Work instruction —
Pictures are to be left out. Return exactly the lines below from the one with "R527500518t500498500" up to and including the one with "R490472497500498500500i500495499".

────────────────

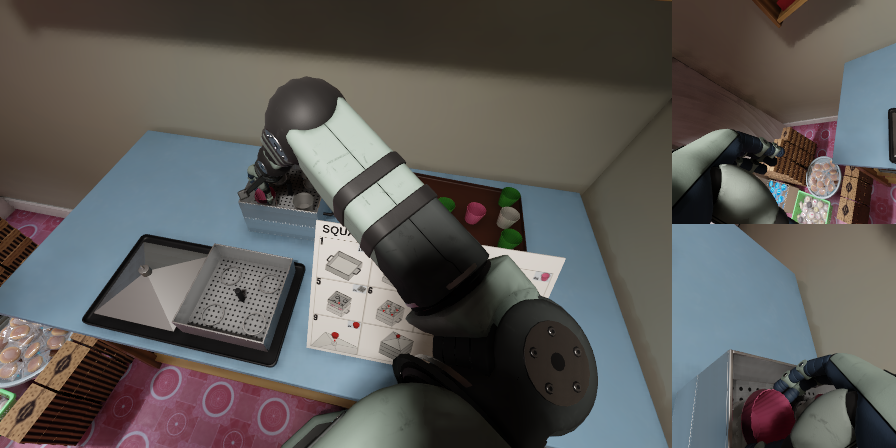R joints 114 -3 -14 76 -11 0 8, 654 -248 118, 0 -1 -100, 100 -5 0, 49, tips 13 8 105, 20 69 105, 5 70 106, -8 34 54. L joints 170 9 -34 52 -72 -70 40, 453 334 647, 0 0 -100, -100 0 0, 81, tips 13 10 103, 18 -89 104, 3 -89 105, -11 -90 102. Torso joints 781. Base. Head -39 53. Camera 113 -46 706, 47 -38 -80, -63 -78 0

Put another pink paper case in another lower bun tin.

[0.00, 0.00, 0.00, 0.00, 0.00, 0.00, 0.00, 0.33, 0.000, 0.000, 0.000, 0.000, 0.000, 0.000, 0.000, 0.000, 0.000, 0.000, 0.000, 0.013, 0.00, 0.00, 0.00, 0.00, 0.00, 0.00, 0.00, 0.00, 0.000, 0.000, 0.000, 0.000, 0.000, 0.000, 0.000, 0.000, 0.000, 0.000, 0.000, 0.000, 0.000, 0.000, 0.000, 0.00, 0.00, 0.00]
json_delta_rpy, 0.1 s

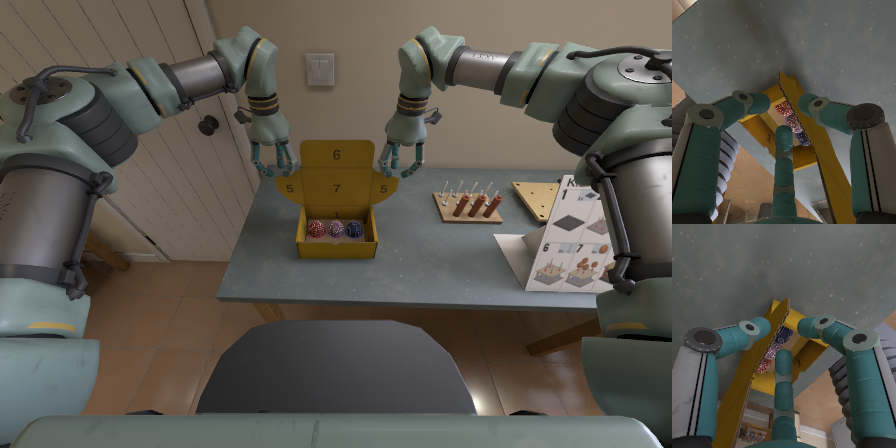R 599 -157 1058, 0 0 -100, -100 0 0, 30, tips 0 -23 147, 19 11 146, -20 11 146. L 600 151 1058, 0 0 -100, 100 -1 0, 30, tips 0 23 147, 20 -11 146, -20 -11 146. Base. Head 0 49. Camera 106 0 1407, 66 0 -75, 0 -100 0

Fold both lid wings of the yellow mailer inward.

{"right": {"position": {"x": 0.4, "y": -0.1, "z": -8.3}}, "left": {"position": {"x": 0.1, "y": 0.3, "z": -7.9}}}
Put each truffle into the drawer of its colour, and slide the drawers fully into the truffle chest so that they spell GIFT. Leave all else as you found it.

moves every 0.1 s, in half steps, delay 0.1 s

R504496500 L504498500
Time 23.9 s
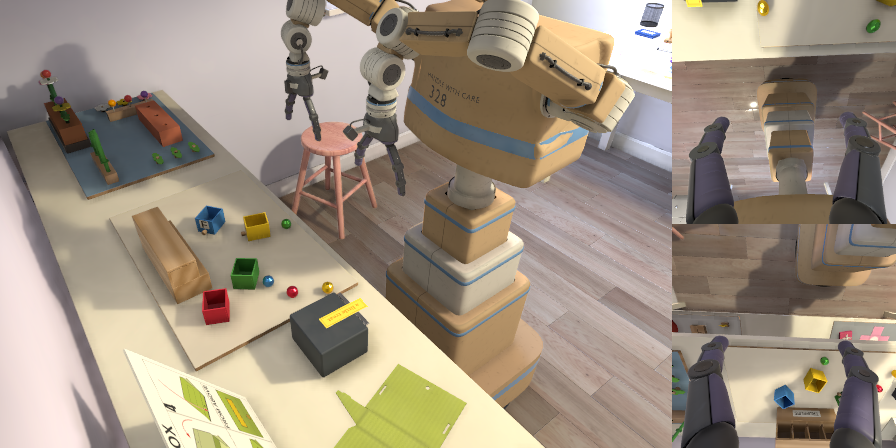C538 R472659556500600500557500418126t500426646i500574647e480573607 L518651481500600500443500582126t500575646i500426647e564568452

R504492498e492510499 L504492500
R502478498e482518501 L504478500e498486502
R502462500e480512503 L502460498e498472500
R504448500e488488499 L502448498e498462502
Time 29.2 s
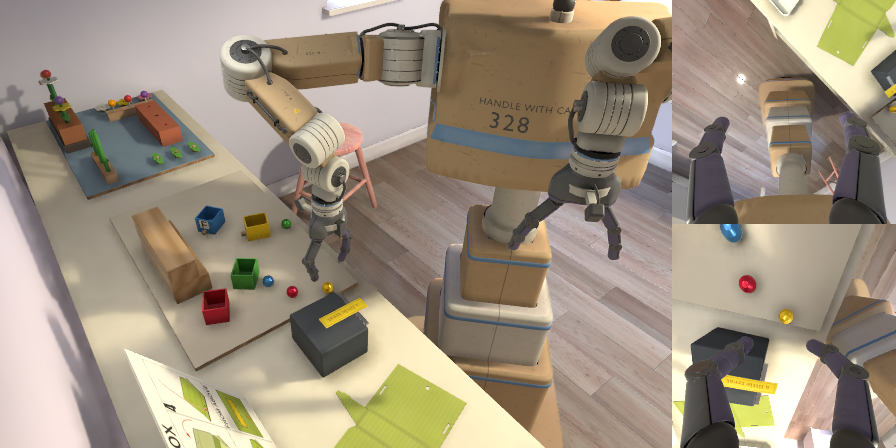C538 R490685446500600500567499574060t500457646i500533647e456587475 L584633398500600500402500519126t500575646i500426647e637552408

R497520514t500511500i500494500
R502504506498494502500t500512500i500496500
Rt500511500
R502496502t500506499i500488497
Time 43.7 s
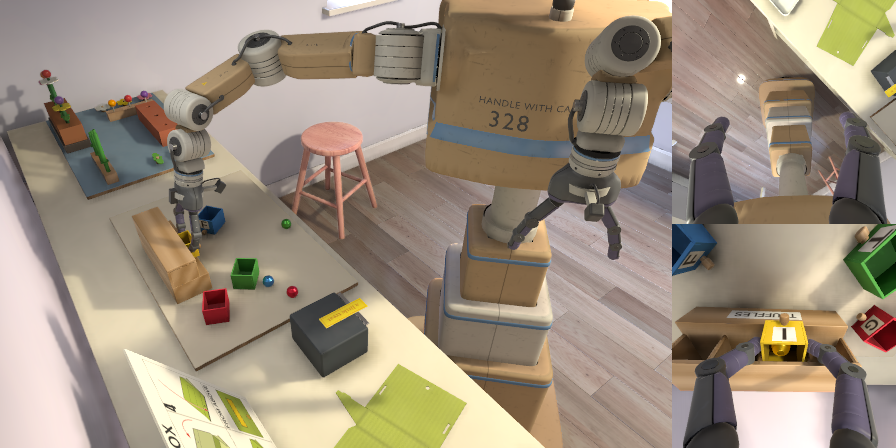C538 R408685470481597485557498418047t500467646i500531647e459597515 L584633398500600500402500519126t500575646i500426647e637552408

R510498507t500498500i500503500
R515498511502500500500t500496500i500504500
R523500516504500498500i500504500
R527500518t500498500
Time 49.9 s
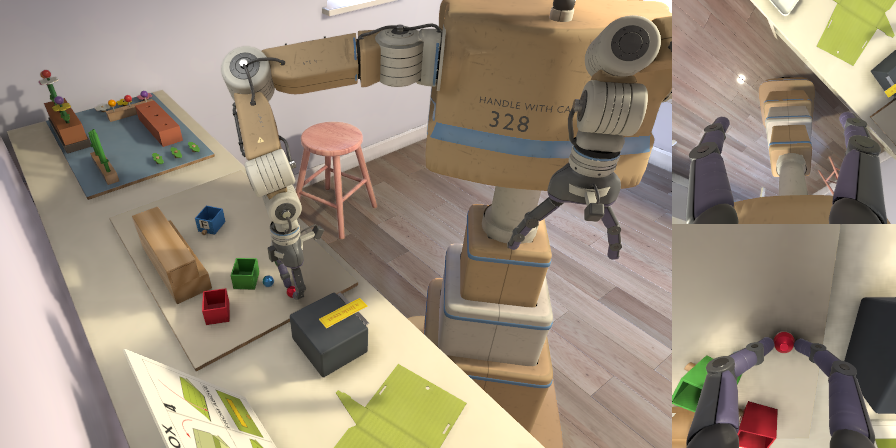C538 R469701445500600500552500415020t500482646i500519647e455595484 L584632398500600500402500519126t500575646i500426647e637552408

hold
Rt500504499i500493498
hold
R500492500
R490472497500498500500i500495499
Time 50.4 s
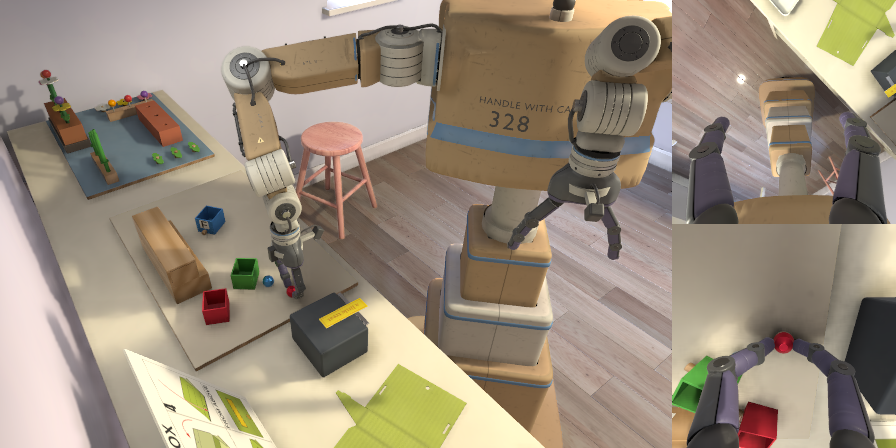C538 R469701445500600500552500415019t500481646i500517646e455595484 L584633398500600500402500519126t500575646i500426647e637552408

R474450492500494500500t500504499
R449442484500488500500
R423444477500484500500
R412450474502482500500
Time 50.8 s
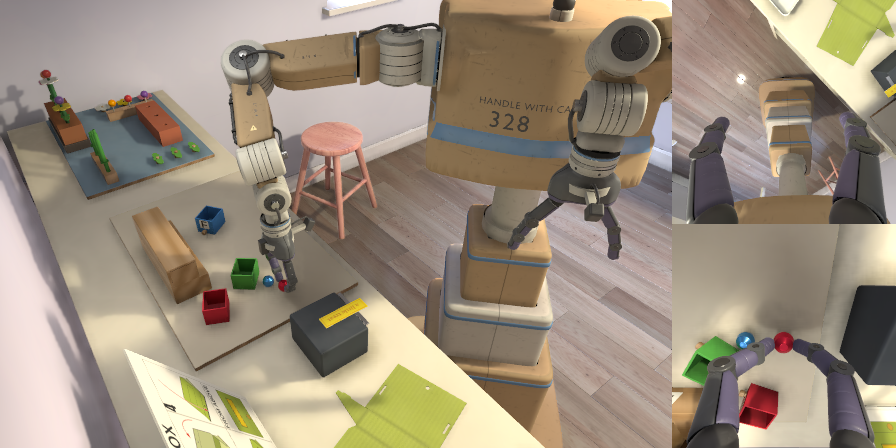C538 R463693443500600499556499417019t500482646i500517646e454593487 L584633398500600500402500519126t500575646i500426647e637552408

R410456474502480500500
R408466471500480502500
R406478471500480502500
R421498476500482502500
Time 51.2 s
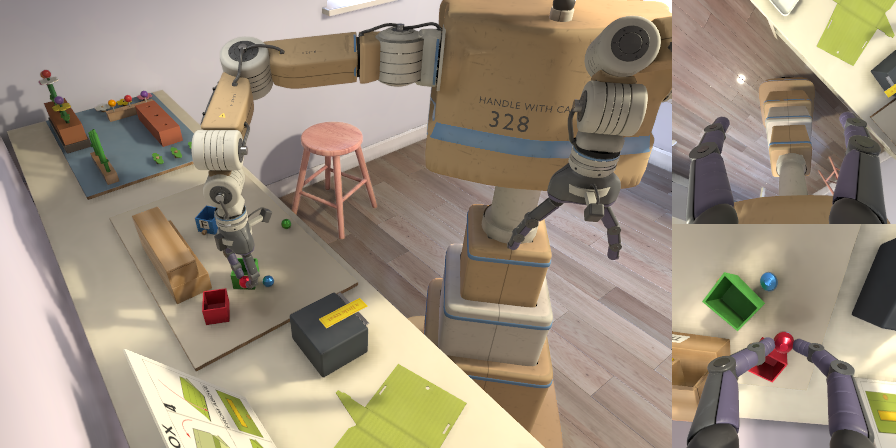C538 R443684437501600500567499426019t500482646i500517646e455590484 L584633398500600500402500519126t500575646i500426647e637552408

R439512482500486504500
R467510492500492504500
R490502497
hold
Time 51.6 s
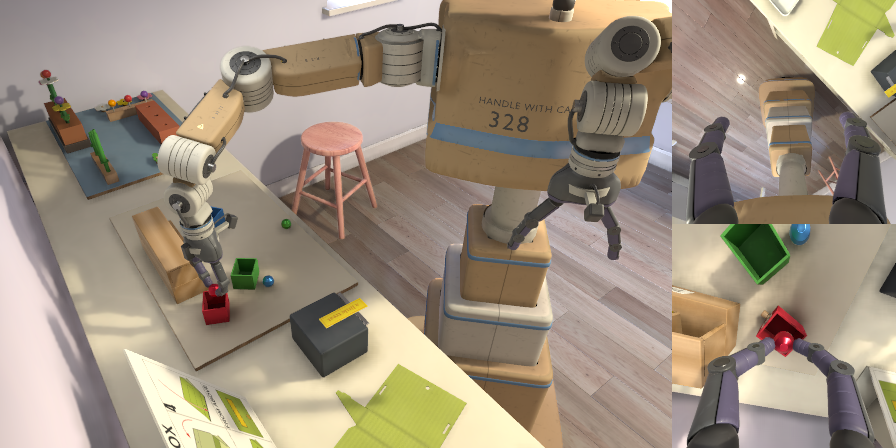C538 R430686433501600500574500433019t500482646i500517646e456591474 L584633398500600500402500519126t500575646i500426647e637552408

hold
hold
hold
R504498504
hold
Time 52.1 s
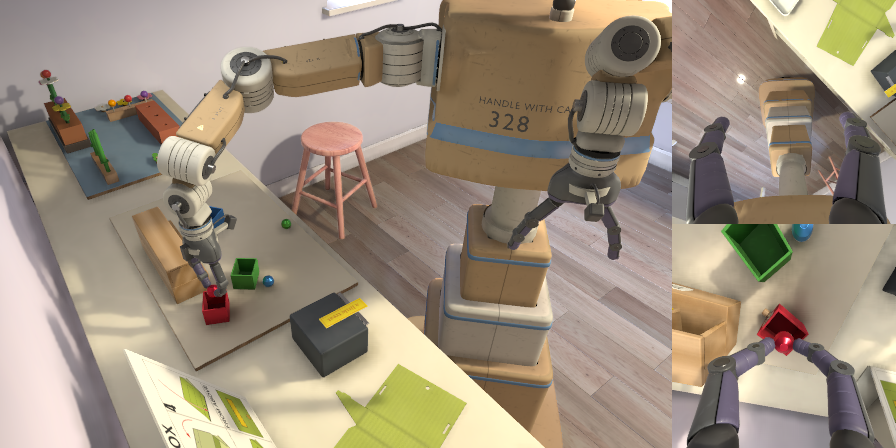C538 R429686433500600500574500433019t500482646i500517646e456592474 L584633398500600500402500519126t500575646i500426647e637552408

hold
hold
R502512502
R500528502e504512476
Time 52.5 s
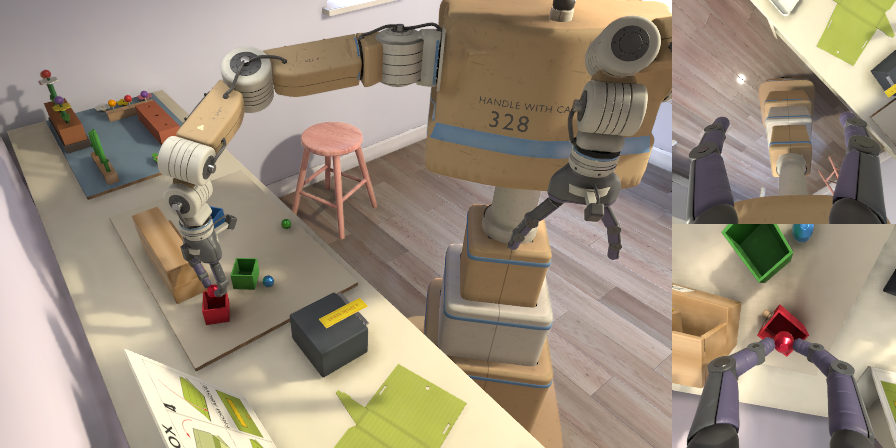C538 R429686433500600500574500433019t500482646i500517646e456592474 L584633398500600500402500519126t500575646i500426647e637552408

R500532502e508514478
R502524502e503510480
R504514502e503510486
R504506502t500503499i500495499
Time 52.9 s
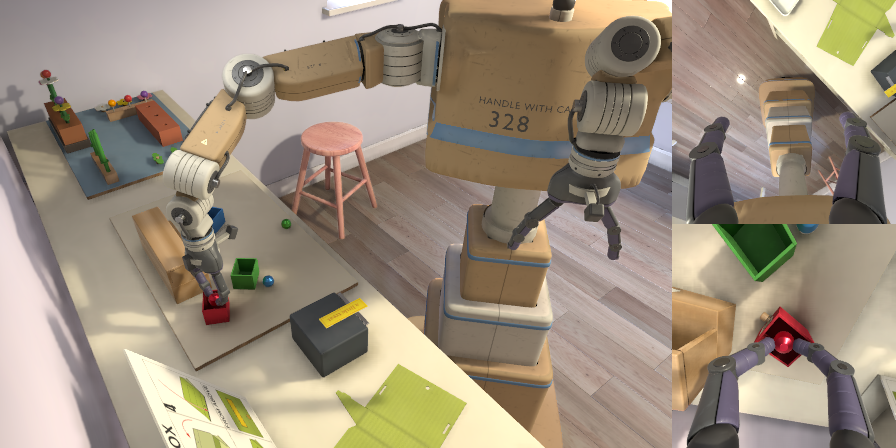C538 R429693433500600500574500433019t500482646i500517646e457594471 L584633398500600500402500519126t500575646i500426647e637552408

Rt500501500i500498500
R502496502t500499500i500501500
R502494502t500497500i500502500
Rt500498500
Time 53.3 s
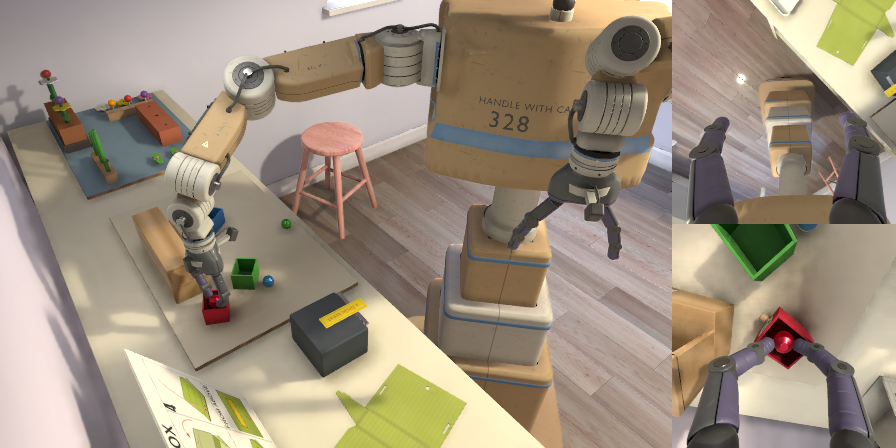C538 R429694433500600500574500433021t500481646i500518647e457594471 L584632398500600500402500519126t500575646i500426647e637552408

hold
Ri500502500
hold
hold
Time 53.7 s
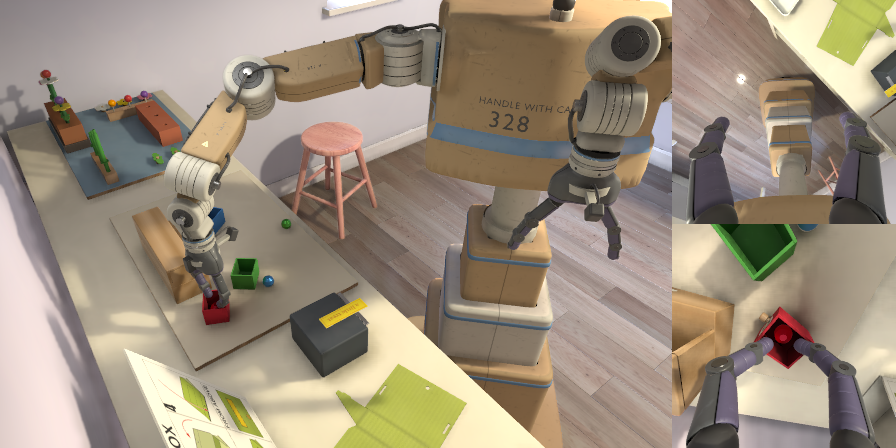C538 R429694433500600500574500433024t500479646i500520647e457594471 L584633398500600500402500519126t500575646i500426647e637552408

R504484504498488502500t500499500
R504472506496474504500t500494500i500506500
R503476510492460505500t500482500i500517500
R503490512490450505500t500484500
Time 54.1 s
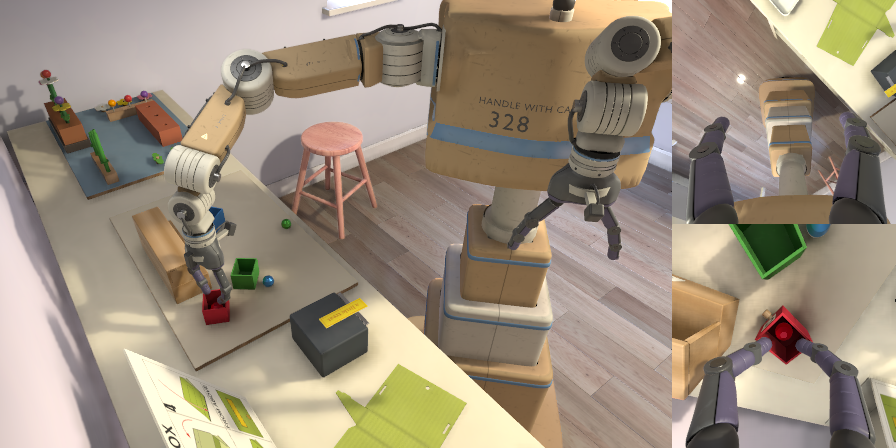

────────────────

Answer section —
R527500518t500498500
Time 49.9 s
C538 R469701445500600500552500415020t500482646i500519647e455595484 L584632398500600500402500519126t500575646i500426647e637552408

hold
Rt500504499i500493498
hold
R500492500
R490472497500498500500i500495499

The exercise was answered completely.